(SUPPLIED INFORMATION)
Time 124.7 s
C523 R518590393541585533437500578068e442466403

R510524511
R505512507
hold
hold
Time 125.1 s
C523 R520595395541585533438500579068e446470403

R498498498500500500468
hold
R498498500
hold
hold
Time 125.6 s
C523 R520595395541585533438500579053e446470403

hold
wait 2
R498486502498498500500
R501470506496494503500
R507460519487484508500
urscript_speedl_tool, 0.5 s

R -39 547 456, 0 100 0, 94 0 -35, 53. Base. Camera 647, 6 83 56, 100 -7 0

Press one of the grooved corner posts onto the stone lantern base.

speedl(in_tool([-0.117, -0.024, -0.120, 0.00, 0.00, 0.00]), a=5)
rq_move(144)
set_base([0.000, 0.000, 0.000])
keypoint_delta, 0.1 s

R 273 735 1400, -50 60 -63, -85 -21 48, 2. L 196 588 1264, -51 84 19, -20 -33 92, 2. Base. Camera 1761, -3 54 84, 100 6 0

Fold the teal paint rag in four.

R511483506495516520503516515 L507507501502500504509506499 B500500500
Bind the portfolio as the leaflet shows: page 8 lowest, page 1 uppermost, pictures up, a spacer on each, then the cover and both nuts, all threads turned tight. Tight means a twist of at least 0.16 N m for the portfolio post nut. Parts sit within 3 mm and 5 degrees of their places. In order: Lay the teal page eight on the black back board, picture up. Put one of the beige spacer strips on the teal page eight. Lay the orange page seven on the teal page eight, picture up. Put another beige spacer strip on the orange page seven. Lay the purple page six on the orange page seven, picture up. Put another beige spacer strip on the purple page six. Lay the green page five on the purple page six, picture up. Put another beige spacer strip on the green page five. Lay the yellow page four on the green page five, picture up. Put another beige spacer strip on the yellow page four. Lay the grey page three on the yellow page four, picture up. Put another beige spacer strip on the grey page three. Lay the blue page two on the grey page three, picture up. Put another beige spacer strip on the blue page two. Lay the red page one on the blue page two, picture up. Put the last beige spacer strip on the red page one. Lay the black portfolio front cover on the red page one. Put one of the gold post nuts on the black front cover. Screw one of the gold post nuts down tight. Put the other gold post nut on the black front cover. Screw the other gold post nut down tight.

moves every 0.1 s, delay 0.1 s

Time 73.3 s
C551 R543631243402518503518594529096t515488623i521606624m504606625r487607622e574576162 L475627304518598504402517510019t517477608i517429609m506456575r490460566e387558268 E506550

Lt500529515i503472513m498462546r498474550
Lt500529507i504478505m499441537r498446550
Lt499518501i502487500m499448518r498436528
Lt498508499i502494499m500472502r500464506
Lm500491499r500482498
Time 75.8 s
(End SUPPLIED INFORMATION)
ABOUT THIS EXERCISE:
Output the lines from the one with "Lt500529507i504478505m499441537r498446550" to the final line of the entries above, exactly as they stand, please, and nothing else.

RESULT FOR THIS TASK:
Lt500529507i504478505m499441537r498446550
Lt499518501i502487500m499448518r498436528
Lt498508499i502494499m500472502r500464506
Lm500491499r500482498
Time 75.8 s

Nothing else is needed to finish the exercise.